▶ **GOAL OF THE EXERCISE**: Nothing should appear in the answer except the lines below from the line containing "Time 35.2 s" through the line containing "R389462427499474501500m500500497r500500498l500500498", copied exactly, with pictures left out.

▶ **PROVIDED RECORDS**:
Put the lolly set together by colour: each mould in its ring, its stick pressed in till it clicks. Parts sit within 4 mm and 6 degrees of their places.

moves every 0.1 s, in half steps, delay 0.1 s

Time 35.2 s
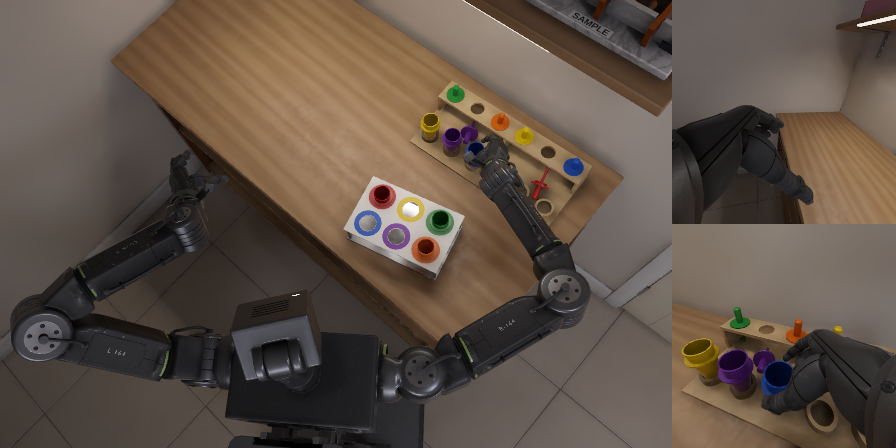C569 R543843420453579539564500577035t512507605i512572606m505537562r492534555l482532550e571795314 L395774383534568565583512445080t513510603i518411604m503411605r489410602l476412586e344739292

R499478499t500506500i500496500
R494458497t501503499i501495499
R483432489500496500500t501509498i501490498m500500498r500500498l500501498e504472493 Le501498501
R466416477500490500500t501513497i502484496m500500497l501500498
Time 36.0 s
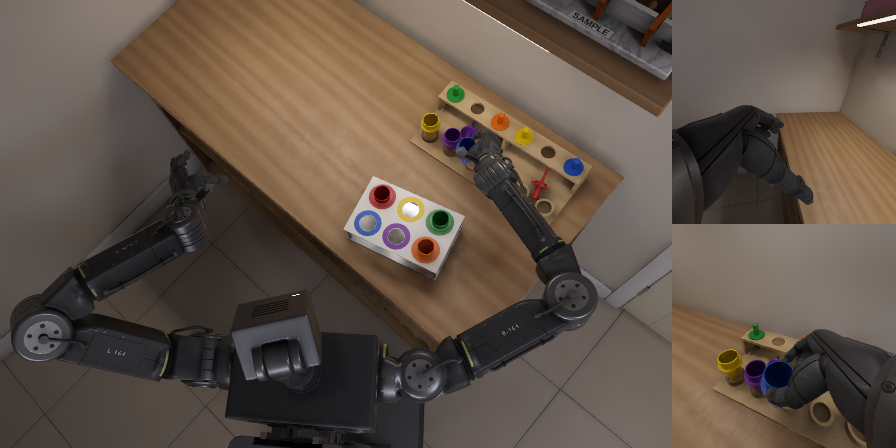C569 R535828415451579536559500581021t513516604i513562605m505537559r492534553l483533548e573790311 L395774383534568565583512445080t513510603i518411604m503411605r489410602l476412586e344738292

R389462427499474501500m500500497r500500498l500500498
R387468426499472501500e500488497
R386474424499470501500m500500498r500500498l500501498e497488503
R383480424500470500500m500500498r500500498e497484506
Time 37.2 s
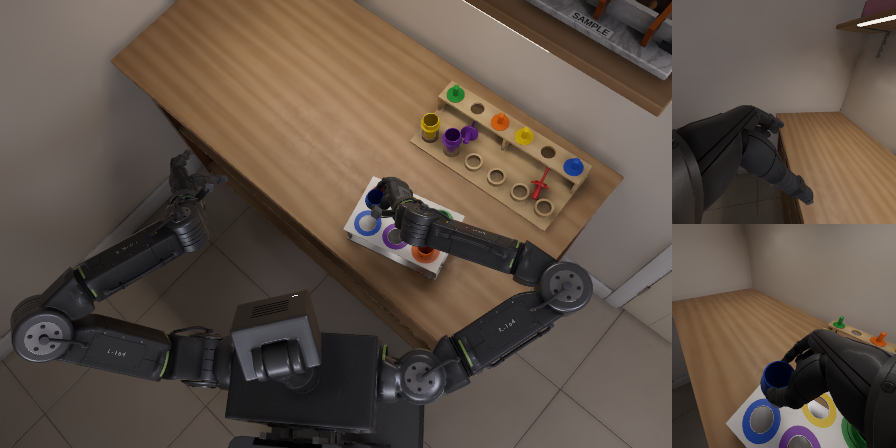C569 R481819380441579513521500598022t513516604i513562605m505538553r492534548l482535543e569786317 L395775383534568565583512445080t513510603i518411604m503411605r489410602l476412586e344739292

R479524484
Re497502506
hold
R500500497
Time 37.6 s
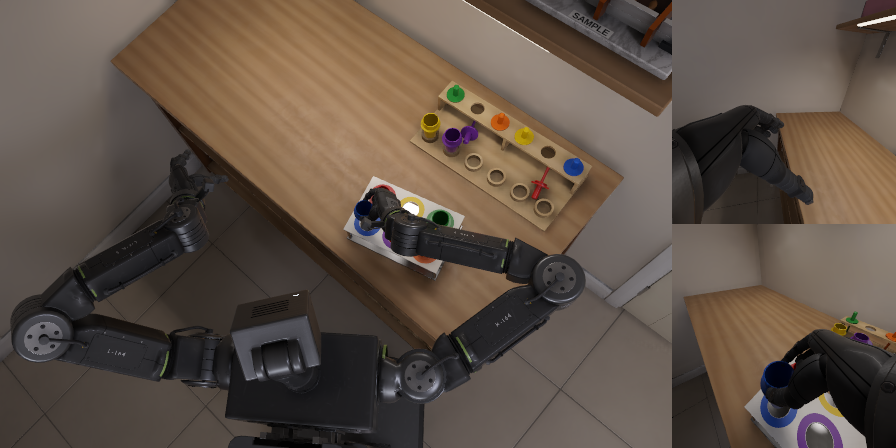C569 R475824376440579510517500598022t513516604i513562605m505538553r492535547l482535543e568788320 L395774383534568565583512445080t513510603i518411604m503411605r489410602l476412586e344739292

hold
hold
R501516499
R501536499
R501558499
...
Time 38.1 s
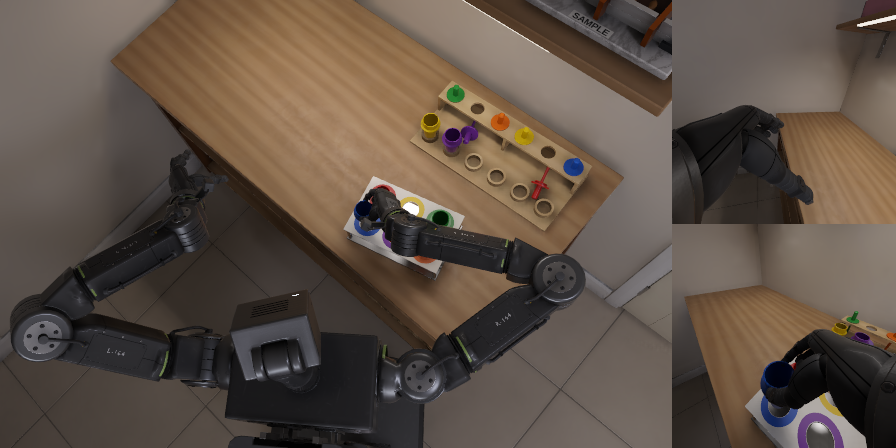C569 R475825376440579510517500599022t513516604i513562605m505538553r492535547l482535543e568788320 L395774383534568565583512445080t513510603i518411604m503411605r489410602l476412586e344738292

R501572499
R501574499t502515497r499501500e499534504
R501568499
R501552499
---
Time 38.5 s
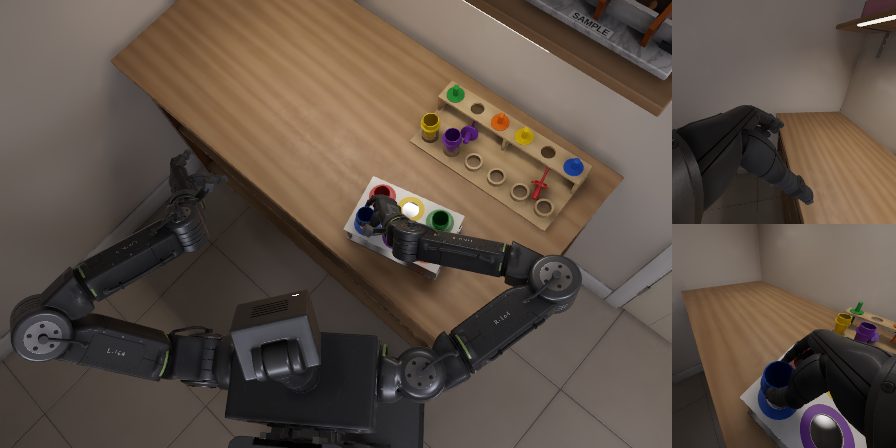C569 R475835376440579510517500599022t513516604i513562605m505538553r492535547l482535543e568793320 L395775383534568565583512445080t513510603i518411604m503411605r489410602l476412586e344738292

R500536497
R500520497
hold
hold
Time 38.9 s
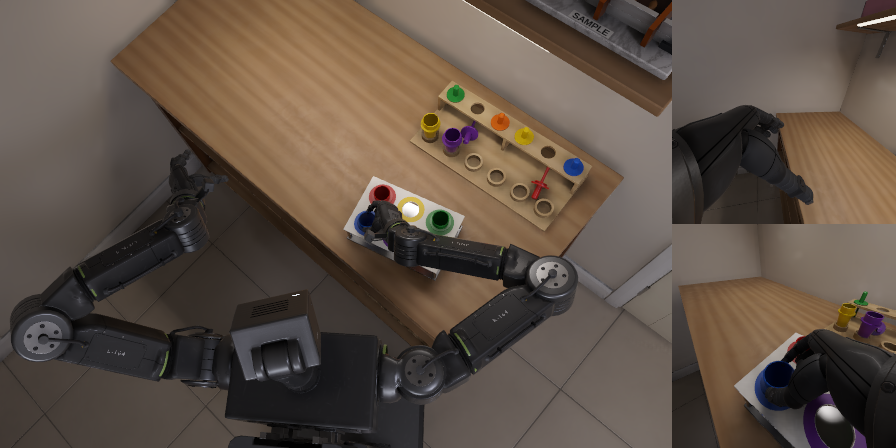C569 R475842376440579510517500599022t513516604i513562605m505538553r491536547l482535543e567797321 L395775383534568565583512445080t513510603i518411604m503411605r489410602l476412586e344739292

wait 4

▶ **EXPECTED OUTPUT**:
Time 35.2 s
C569 R543843420453579539564500577035t512507605i512572606m505537562r492534555l482532550e571795314 L395774383534568565583512445080t513510603i518411604m503411605r489410602l476412586e344739292

R499478499t500506500i500496500
R494458497t501503499i501495499
R483432489500496500500t501509498i501490498m500500498r500500498l500501498e504472493 Le501498501
R466416477500490500500t501513497i502484496m500500497l501500498
Time 36.0 s
C569 R535828415451579536559500581021t513516604i513562605m505537559r492534553l483533548e573790311 L395774383534568565583512445080t513510603i518411604m503411605r489410602l476412586e344738292

R389462427499474501500m500500497r500500498l500500498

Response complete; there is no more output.